175-yr-old Auckland society fights HQ lease

March 7, 2019

175-yr-old Auckland society fights HQ lease

Members of the AHC discussing the latest offer at the Chamberlain Park clubhouse, where they have been based for the past 40 years. From left: Diane Griffin, Lynn Brown, Graham Milne, and Andrea Blinman (out of picture is Jannene Alexander). Photo: Sehej Khurana

Seeds of discontent have been sown over replacement headquarters being offered to a 175-year-old Auckland community group by the local board.

The Auckland Horticultural Council (AHC) says it will fight Albert-Eden Board’s offer of a three-year lease of some rooms in the Western Springs community hall.

AHC’s secretary Diane Griffin says the new offer is not what was originally discussed.

“There was no mention of us only having part of the building,” she said.

The offer allows AHC to occupy the rear rooms of the centre and to rent the hall from the board, where their current annual fee of $575 covers hall usage.

The board has offered to pay the cost of four hours per month for the first year, an estimated $1920.

AHC provides educational resources and hosts events to encourage horticultural and home gardening practice. The hall is the only suitable space for its affiliated clubs’ meetings, presentations and shows.

Even with the refurbishments being offered by the board, Ms Griffin said there is not enough space.

“We would be unable to continue as we are without the hall in our complete control. What they are offering will not work for us,” she said.

In a statement released by the board, chairperson Peter Haynes said the offer is a good one.

“We’re spending a lot of money to provide refurbished premises that meet the AHC’s needs and with roughly the same amount of space,” he said.

Mr Haynes said there was never an offer in which the AHC had complete control of the hall.
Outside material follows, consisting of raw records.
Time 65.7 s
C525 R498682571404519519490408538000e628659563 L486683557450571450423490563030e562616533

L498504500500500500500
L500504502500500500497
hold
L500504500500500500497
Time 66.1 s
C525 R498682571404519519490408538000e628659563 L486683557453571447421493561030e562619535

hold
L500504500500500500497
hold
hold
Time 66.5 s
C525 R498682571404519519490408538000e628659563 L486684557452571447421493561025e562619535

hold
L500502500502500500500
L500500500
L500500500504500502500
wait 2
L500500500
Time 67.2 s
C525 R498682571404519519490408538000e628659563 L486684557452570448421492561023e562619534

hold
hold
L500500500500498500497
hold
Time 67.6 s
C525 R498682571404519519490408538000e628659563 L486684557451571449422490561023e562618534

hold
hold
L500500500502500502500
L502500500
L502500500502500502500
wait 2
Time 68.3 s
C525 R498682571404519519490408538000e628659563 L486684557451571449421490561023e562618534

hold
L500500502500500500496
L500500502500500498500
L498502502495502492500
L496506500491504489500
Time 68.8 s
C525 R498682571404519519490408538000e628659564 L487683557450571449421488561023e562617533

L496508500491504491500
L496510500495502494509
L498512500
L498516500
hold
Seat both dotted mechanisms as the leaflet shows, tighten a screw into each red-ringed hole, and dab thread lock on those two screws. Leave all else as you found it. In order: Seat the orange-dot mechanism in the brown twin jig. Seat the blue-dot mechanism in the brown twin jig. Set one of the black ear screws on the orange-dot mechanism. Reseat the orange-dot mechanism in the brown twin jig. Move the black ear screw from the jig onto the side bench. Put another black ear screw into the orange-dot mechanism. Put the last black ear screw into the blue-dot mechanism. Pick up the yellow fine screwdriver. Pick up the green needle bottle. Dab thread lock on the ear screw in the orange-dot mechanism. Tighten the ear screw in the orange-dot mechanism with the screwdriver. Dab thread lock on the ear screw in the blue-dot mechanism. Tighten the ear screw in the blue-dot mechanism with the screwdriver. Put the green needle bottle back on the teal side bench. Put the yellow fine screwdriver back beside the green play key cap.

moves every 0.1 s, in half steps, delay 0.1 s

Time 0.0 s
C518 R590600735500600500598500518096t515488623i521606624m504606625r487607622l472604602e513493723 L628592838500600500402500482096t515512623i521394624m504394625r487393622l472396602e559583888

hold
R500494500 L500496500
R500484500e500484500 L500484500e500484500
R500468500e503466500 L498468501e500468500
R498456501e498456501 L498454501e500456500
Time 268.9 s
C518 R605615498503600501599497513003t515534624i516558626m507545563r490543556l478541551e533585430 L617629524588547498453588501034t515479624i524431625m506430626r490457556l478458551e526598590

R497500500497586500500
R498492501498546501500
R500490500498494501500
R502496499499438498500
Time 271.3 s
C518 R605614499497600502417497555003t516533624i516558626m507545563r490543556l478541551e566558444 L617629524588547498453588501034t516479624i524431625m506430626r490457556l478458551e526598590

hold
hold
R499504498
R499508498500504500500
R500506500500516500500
The negotiations began in late 2015, when AHC were told their premises were identified as the preferred site for a community recycling centre.

AHC and the board planned to work together on the re-homing and the upcoming recycling centre.

Ms Griffin said the board had been unforthcoming and the process had been, “physically and mentally exhausting.”

She said AHC had worked closely with local bodies in the past but that this relationship had eroded.

Mr Haynes said that some members of the AHC had shown a “regrettable and unnecessary” animosity towards the board, though he wants to have a positive and collaborative relationship.

With their current lease of expiring July 31, AHC have pursued legal advice.